We know that the directional ratios of the line joining $A\left( {{x}_{1}},{{y}_{1}},{{z}_{1}} \right),B\left( {{x}_{2}},{{y}_{2}},{{z}_{2}} \right)$ are ${{x}_{2}}-{{x}_{1}},{{y}_{2}}-{{y}_{1}},{{z}_{2}}-{{z}_{1}}$.
The directional ratios of AB are
$\begin{aligned} & -3-3,-3-7,4-6 \\\ & \Rightarrow -6,-10,-2 \\\ & \Rightarrow 3,5,1 \\\ \end{aligned}$
We know that the equation of a plane whose directional ratios of the normal are $a,b,c$is $ax+by+cz=k$.

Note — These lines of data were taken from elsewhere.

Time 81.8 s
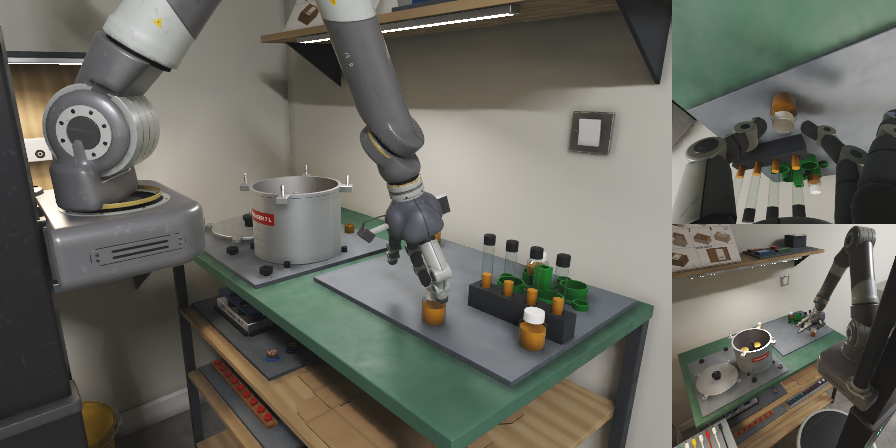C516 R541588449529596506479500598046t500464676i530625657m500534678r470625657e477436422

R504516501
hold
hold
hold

We know that the line AB acts as a normal to the plane. So, we can conclude that the directional ratios of the line AB are the directional ratios of the normal of the required plane. We can write the equation of the required plane as
$3x+5y+z=k\to \left( 1 \right)$
We know that the point $C\left( 0,2,5 \right)$ lies on the plane in equation-1. By substituting in equation-1, we get
$\begin{aligned} & 3\times 0+5\times 2+5=k \\\ & \Rightarrow k=10+5=15 \\\ \end{aligned}$
So, the required plane is
$3x+5y+z=15$
Let us consider point in option-A
$\left( 4,1,7 \right)$. Substituting in the equation of the plane, we get
$\begin{aligned} & 3\times 4+5\times 1+7=15 \\\ & 24=15 \\\ \end{aligned}$
This is not true. So, option-A doesn’t lie on the plane.
Let us consider point in option-B
$\left( 4,1,-2 \right)$. Substituting in the equation of the plane, we get
$\begin{aligned} & 3\times 4+5\times 1+-2=15 \\\ & 15=15 \\\ \end{aligned}$
This is true. So, option-B lies on the plane.

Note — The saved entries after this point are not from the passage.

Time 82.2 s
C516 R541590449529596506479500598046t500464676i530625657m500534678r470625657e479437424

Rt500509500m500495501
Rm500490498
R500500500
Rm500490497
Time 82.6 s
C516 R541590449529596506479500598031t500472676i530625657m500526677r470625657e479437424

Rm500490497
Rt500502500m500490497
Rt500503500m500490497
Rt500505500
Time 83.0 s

Let us consider point in option-C
$\left( 2,3,5 \right)$. Substituting in the equation of the plane, we get
$\begin{aligned} & 3\times 2+5\times 3+5=15 \\\ & 26=15 \\\ \end{aligned}$
This is not true. So, option-C doesn’t lie on the plane.
Let us consider point in option-D
$\left( 2,1,3 \right)$. Substituting in the equation of the plane, we get
$\begin{aligned} & 3\times 2+5\times 1+3=15 \\\ & 14=15 \\\ \end{aligned}$
This is not true. So, option-D doesn’t lie on the plane.

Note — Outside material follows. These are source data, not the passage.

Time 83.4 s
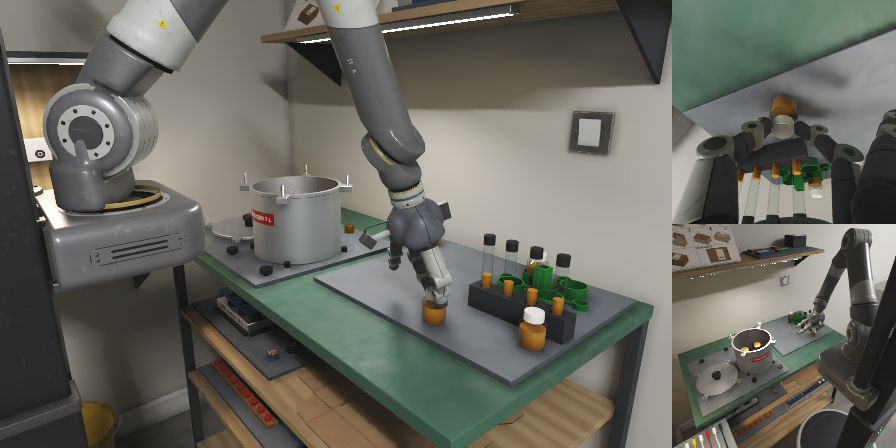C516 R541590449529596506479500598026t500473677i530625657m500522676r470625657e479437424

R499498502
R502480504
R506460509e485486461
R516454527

$\therefore$The point in option-B lies on the required plane $3x+5y+z=15$.

So, the correct answer is “Option B”.

Note: We can see the diagram below and visualise the answer. The blue surface is the required plane $3x+5y+z=15$. The point C is the midpoint of the line AB and lies on the given plane. This question can have multiple answers but some students tend to stop after the answer of option-B. We have only a single answer in this question but there can be multiple answers and students should be careful while choosing the answer.